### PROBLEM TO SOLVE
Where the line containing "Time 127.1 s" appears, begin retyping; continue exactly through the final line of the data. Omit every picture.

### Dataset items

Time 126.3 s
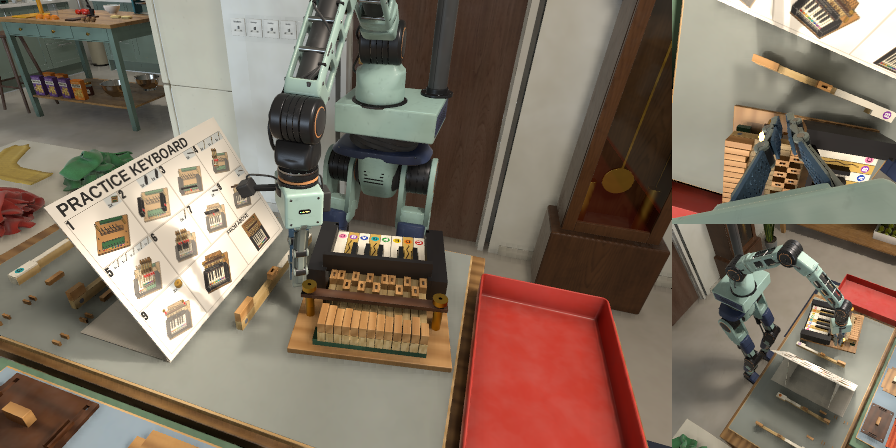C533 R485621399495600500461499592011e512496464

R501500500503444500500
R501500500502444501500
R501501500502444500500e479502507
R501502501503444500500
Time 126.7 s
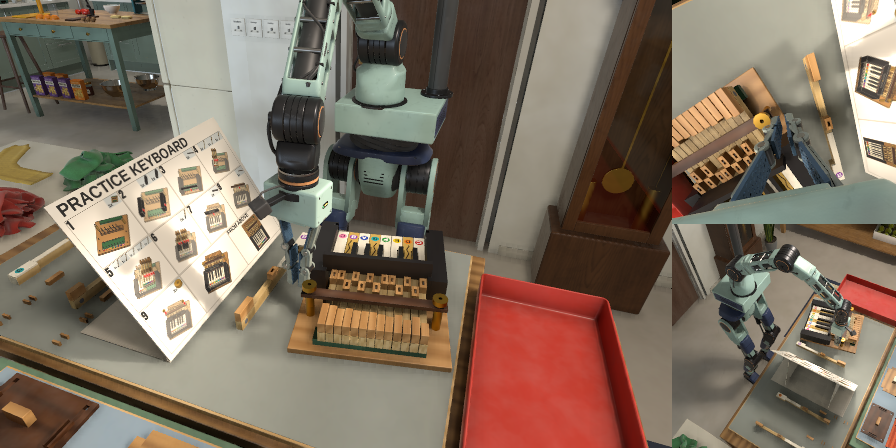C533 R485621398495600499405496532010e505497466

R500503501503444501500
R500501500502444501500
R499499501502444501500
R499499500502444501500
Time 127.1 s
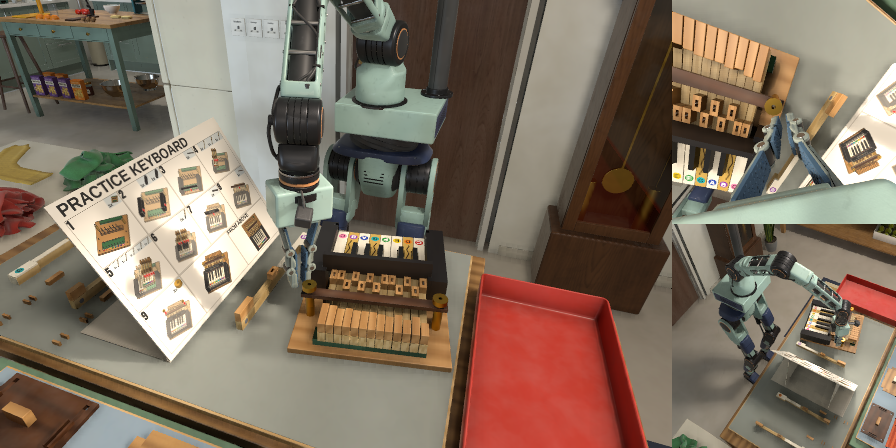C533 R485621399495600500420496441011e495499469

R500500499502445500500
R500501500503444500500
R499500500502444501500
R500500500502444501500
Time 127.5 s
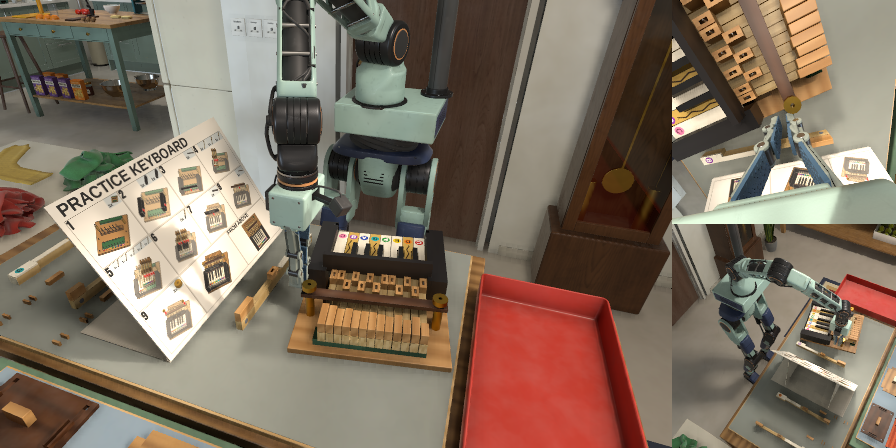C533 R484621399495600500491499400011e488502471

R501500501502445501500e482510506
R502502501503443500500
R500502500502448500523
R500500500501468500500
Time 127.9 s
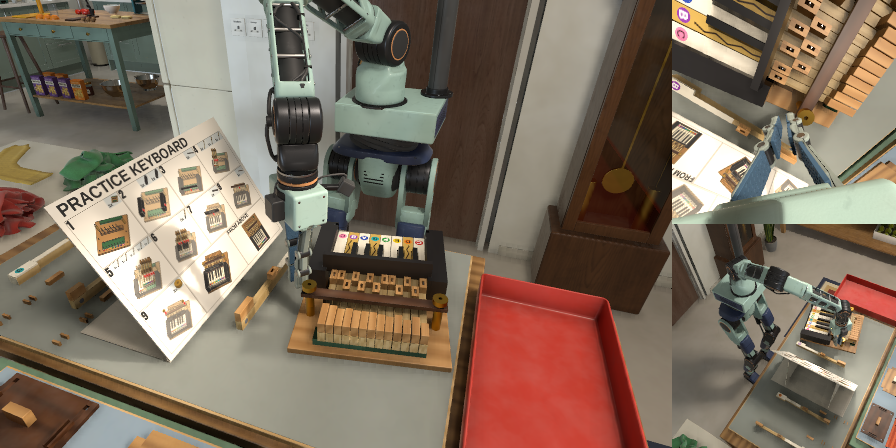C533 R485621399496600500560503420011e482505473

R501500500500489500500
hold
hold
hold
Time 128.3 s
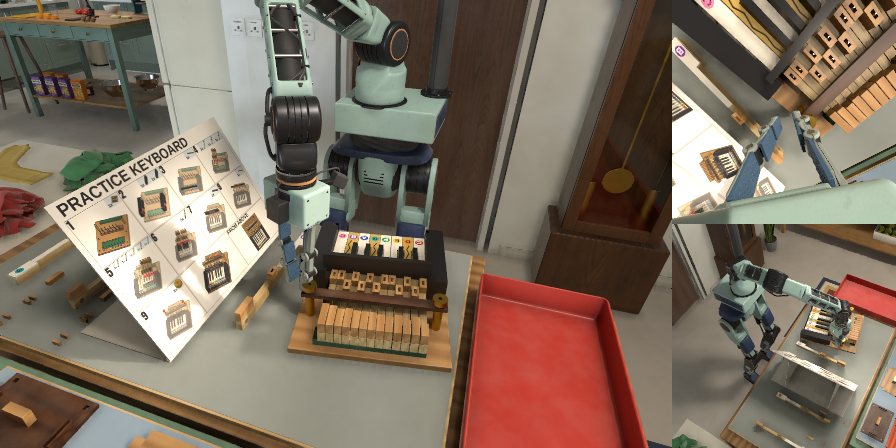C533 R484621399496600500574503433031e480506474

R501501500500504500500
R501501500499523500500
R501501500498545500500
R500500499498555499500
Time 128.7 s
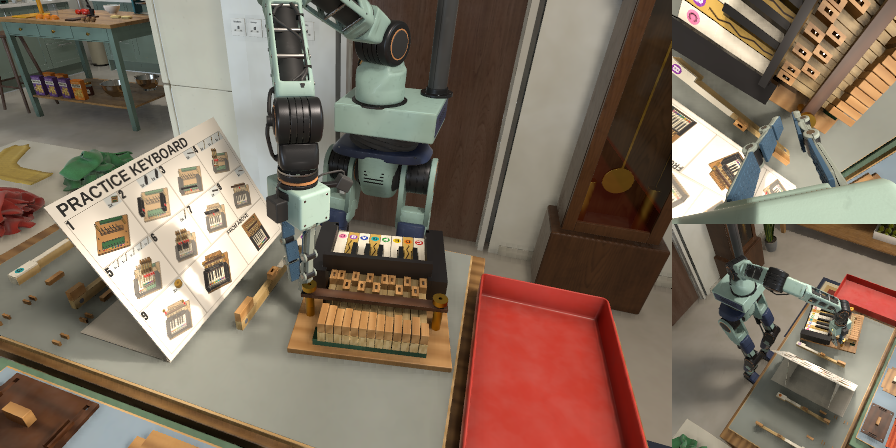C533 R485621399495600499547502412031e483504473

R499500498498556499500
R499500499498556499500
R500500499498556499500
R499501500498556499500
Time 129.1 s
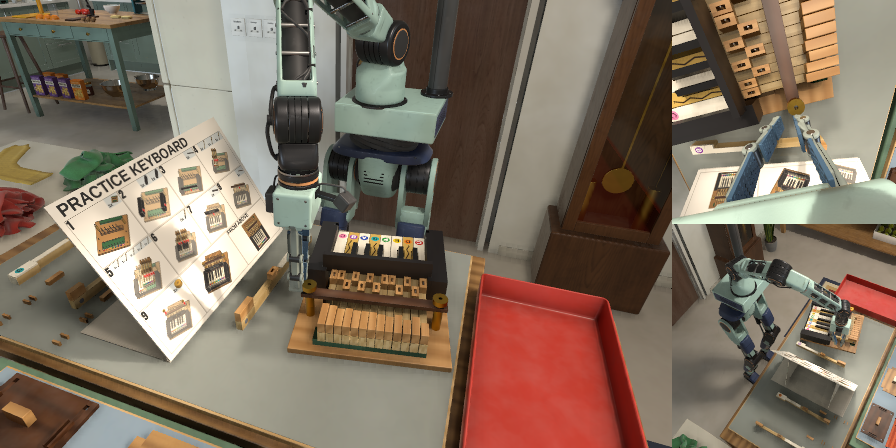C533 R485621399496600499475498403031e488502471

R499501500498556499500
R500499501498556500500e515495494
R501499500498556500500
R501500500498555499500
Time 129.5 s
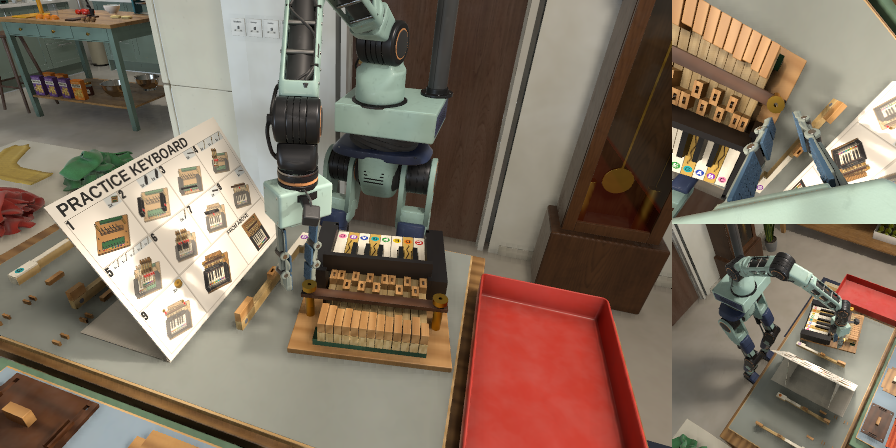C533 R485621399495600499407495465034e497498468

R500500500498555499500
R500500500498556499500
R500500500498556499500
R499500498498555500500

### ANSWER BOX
Time 127.1 s
C533 R485621399495600500420496441011e495499469

R500500499502445500500
R500501500503444500500
R499500500502444501500
R500500500502444501500
Time 127.5 s
C533 R484621399495600500491499400011e488502471

R501500501502445501500e482510506
R502502501503443500500
R500502500502448500523
R500500500501468500500
Time 127.9 s
C533 R485621399496600500560503420011e482505473

R501500500500489500500
hold
hold
hold
Time 128.3 s
C533 R484621399496600500574503433031e480506474

R501501500500504500500
R501501500499523500500
R501501500498545500500
R500500499498555499500
Time 128.7 s
C533 R485621399495600499547502412031e483504473

R499500498498556499500
R499500499498556499500
R500500499498556499500
R499501500498556499500
Time 129.1 s
C533 R485621399496600499475498403031e488502471

R499501500498556499500
R500499501498556500500e515495494
R501499500498556500500
R501500500498555499500
Time 129.5 s
C533 R485621399495600499407495465034e497498468

R500500500498555499500
R500500500498556499500
R500500500498556499500
R499500498498555500500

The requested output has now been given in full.